23.12 Rlc series ac circuits (Page 2/9)

College physics for ap® courses Page 2 / 9

I_{0} Z = \sqrt{I_{0}^{2} R^{2} + (I_{0} X_{L} - I_{0} X_{C})^{2}} = I_{0} \sqrt{R^{2} + (X_{L} - X_{C})^{2}} .

$I_{0}$ cancels to yield an expression for $Z$ :

Z = \sqrt{R^{2} + (X_{L} - X_{C})^{2}},

which is the impedance of an RLC series AC circuit. For circuits without a resistor, take $R = 0$ ; for those without an inductor, take $X_{L} = 0$ ; and for those without a capacitor, take $X_{C} = 0$ .

The figure shows graphs showing the relationships of the voltages in an RLC circuit to the current. It has five graphs on the left and two graphs on the right. The first graph on the right is for current I versus time t. Current is plotted along Y axis and time is along X axis. The curve is a smooth progressive sine wave. The second graph is on the right is for voltage V R versus time t. Voltage V R is plotted along Y axis and time is along X axis. The curve is a smooth progressive sine wave. The third graph is on the right is for voltage V L versus time t. Voltage V L is plotted along Y axis and time is along X axis. The curve is a smooth progressive cosine wave. The fourth graph is on the right is for voltage V C versus time t. Voltage V C is plotted along Y axis and time t is along X axis. The curve is a smooth progressive cosine wave starting from negative Y axis. The fifth graph shows the voltage V verses time t for the R L C circuit. Voltage V is plotted along Y axis and time t is along X axis. The curve is a smooth progressive sine wave starting from a point near to origin on negative X axis. The first and the fifth graphs are again shown on the right and their amplitudes and phases compared. The current graph is shown to have a lesser amplitude. — This graph shows the relationships of the voltages in an *RLC* circuit to the current. The voltages across the circuit elements add to equal the voltage of the source, which is seen to be out of phase with the current.
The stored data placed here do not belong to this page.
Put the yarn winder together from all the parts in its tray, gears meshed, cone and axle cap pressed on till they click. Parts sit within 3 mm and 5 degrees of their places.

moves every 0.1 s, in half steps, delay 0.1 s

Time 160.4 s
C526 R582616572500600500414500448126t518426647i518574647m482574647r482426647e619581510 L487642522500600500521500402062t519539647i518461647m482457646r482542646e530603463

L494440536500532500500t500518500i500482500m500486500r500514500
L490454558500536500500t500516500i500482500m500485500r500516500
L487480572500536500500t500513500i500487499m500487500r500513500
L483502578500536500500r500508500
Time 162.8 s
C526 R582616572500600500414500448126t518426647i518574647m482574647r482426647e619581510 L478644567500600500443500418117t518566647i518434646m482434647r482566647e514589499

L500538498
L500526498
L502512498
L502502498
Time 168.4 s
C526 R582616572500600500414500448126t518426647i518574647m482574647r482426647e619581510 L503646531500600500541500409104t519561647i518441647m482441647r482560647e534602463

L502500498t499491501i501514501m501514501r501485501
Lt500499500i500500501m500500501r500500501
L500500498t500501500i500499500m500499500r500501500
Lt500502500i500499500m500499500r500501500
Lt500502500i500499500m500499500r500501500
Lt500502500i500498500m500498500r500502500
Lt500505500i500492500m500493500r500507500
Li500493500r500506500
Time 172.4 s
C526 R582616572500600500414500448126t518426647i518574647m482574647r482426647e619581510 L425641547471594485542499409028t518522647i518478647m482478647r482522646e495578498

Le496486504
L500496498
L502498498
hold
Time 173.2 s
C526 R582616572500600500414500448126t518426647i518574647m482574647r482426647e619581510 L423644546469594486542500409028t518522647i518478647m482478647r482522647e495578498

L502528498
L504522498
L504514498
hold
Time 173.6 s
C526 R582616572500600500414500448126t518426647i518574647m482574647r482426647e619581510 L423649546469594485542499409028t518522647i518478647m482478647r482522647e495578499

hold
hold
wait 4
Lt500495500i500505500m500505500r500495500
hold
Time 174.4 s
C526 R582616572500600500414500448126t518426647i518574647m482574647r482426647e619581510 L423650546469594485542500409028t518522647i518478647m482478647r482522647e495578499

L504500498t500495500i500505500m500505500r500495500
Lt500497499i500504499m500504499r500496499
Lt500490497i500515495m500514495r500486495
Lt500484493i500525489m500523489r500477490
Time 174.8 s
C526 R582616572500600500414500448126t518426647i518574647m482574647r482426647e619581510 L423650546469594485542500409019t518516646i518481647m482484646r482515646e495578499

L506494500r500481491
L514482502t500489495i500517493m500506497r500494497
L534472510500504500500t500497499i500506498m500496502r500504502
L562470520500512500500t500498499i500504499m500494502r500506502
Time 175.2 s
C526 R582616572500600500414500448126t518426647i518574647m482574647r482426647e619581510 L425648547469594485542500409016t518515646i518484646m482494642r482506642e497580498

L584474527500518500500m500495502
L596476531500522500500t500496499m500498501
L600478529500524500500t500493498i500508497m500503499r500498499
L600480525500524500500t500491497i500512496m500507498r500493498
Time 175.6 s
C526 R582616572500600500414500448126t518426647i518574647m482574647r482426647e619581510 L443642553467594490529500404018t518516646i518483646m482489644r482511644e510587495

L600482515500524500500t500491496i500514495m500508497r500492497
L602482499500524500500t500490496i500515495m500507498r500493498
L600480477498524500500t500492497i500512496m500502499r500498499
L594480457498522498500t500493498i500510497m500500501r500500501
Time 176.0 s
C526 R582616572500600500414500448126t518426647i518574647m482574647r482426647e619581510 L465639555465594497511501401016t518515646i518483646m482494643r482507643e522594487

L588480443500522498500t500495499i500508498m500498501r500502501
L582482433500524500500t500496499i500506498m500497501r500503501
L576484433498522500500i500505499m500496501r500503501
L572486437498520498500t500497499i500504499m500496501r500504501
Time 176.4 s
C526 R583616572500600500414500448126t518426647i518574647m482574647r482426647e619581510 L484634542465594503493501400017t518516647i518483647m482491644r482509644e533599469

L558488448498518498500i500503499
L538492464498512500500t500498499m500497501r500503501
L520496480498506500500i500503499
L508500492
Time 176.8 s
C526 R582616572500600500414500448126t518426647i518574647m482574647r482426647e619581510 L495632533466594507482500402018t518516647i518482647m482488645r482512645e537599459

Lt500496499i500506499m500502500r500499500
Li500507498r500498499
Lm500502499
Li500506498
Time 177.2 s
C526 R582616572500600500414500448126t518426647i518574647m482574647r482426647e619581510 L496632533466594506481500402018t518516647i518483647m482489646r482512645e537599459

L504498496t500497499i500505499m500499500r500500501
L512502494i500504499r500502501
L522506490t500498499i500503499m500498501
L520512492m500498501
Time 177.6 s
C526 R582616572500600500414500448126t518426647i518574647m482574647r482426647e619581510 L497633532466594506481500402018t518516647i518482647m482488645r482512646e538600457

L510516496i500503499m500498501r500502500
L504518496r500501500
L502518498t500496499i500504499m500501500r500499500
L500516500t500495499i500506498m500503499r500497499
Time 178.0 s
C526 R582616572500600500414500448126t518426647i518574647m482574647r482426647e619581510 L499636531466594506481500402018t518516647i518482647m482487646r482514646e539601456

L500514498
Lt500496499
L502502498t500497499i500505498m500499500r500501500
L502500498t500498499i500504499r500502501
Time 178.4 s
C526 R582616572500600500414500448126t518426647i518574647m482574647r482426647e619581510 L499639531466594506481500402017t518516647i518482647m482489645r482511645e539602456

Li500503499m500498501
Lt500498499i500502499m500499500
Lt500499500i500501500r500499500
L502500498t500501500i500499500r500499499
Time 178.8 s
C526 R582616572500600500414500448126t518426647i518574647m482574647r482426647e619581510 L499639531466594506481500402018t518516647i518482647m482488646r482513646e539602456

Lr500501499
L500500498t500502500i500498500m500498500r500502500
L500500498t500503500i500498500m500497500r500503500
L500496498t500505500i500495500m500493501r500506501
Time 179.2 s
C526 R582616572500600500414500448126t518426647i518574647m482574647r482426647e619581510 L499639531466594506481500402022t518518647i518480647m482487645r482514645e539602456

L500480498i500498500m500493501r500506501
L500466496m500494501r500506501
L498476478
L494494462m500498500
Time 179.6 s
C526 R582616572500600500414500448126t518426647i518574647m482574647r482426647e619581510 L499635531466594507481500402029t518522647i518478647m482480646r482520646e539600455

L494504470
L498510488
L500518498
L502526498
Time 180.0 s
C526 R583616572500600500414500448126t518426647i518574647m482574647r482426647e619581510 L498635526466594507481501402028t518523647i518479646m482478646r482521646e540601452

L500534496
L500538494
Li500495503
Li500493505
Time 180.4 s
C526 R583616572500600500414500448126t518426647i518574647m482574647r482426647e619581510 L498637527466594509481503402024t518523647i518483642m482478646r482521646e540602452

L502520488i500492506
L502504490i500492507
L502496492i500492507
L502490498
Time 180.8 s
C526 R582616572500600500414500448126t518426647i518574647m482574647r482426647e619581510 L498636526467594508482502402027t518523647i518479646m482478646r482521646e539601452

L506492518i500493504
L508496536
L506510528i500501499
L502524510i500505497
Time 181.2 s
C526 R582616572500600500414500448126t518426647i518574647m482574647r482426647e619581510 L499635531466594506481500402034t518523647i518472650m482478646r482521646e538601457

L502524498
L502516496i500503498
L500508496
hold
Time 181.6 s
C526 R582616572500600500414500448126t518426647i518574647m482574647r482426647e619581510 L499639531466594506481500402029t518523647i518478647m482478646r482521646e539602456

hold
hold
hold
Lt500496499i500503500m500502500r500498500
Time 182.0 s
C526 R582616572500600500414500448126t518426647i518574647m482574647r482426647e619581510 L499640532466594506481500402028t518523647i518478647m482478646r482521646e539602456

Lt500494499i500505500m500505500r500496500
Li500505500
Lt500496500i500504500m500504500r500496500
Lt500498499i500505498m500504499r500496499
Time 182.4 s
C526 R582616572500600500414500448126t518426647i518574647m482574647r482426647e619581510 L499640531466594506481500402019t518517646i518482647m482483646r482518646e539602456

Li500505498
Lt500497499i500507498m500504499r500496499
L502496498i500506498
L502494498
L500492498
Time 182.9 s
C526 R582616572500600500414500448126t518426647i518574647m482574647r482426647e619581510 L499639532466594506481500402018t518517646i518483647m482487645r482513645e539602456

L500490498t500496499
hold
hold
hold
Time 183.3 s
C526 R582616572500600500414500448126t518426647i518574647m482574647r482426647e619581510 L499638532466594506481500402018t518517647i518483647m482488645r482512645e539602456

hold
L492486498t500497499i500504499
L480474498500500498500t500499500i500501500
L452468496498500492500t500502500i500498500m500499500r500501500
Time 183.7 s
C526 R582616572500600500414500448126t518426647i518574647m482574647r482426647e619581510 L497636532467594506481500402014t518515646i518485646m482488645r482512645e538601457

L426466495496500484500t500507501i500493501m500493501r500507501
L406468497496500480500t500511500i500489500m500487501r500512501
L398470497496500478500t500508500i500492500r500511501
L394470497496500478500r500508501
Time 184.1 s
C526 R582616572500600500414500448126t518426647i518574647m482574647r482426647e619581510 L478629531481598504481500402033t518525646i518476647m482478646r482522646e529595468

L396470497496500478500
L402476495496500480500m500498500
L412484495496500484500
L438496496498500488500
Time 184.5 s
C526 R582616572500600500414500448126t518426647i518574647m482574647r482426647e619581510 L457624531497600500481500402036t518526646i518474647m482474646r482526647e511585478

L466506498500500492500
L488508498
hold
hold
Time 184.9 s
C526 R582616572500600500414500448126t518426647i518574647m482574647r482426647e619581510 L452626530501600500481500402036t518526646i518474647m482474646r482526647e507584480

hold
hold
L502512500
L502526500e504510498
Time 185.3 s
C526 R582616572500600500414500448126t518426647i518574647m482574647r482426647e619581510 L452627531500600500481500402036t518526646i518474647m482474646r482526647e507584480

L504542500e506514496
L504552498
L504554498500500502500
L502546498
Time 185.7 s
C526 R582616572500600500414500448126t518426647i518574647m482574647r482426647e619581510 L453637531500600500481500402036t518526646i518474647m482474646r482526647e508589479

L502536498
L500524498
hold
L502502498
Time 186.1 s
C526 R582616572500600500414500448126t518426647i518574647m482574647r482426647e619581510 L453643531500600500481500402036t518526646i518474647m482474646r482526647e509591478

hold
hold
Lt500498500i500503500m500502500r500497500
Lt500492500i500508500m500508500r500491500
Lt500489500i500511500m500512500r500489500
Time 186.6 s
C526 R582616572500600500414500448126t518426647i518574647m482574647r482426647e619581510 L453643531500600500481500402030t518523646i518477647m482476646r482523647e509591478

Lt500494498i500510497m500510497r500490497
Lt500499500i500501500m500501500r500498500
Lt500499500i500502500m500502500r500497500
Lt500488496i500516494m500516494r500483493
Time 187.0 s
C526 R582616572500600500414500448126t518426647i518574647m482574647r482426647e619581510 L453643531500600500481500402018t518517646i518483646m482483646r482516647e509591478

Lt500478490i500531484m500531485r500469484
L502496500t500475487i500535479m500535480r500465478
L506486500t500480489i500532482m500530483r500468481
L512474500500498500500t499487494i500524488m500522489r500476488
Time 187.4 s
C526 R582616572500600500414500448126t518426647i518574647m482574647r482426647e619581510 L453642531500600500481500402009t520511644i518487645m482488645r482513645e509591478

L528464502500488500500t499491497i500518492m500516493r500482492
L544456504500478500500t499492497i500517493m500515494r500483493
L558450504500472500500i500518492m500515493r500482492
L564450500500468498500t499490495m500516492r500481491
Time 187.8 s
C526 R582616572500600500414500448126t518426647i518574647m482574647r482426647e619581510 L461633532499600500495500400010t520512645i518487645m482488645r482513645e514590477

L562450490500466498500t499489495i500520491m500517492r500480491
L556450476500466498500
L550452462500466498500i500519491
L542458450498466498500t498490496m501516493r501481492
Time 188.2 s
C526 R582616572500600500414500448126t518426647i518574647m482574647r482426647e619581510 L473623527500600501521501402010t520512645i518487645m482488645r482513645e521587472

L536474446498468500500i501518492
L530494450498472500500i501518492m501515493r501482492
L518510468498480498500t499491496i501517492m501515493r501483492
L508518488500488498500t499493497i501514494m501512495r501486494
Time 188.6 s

Calculating impedance and current

An RLC series circuit has a $40.0 Ω$ resistor, a 3.00 mH inductor, and a $5.00 μF$ capacitor. (a) Find the circuit’s impedance at 60.0 Hz and 10.0 kHz, noting that these frequencies and the values for $L$ and $C$ are the same as in [link] and [link] . (b) If the voltage source has $V_{rms} = 120 V$ , what is $I_{rms}$ at each frequency?

Strategy

For each frequency, we use $Z = \sqrt{R^{2} + (X_{L} - X_{C})^{2}}$ to find the impedance and then Ohm’s law to find current. We can take advantage of the results of the previous two examples rather than calculate the reactances again.

Solution for (a)

At 60.0 Hz, the values of the reactances were found in [link] to be $X_{L} = 1 . 13 Ω$ and in [link] to be $X_{C} = 531 Ω$ . Entering these and the given $40.0 Ω$ for resistance into $Z = \sqrt{R^{2} + (X_{L} - X_{C})^{2}}$ yields

\begin{array}{l} Z & = & \sqrt{R^{2} + (X_{L} - X_{C})^{2}} \\ = & \sqrt{(40.0 Ω)^{2} + (1.13 Ω - 531 Ω)^{2}} \\ = & 531 Ω at 60 . 0 Hz . \end{array}

Similarly, at 10.0 kHz, $X_{L} = 188 Ω$ and $X_{C} = 3 . 18 Ω$ , so that

\begin{array}{l} Z & = & \sqrt{(40.0 Ω)^{2} + (188 Ω - 3 . 18 Ω)^{2}} \\ = & 190 Ω at 10 . 0 kHz. \end{array}

Discussion for (a)

In both cases, the result is nearly the same as the largest value, and the impedance is definitely not the sum of the individual values. It is clear that $X_{L}$ dominates at high frequency and $X_{C}$ dominates at low frequency.

Solution for (b)

The current $I_{rms}$ can be found using the AC version of Ohm’s law in Equation $I_{rms} = V_{rms} / Z$ :

$I_{rms} = \frac{V_{rms}}{Z} = \frac{120 V}{531 Ω} = 0 . 226 A$ at 60.0 Hz

Finally, at 10.0 kHz, we find

$I_{rms} = \frac{V_{rms}}{Z} = \frac{120 V}{190 Ω} = 0 . 633 A$ at 10.0 kHz

Discussion for (a)

The current at 60.0 Hz is the same (to three digits) as found for the capacitor alone in [link] . The capacitor dominates at low frequency. The current at 10.0 kHz is only slightly different from that found for the inductor alone in [link] . The inductor dominates at high frequency.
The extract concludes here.